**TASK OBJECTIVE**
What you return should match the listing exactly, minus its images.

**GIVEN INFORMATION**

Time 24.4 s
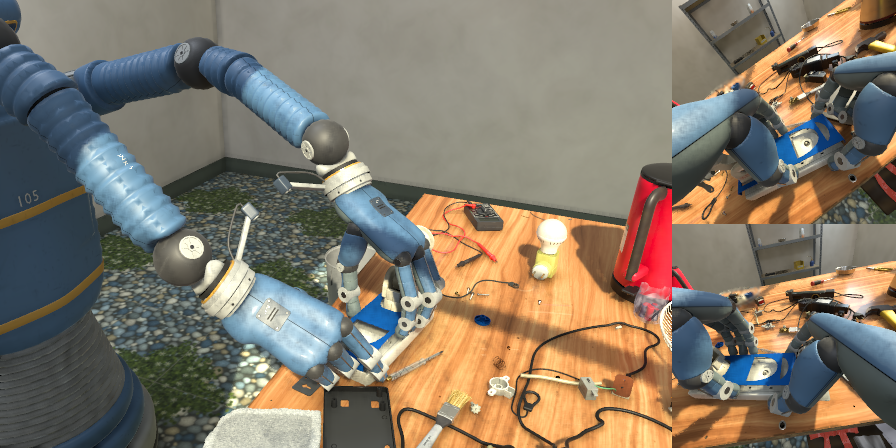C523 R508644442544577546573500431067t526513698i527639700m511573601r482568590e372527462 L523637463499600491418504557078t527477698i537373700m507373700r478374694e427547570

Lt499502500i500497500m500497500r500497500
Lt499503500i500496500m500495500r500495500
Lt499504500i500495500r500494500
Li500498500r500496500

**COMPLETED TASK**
Time 24.4 s
C523 R508644442544577546573500431067t526513698i527639700m511573601r482568590e372527462 L523637463499600491418504557078t527477698i537373700m507373700r478374694e427547570

Lt499502500i500497500m500497500r500497500
Lt499503500i500496500m500495500r500495500
Lt499504500i500495500r500494500
Li500498500r500496500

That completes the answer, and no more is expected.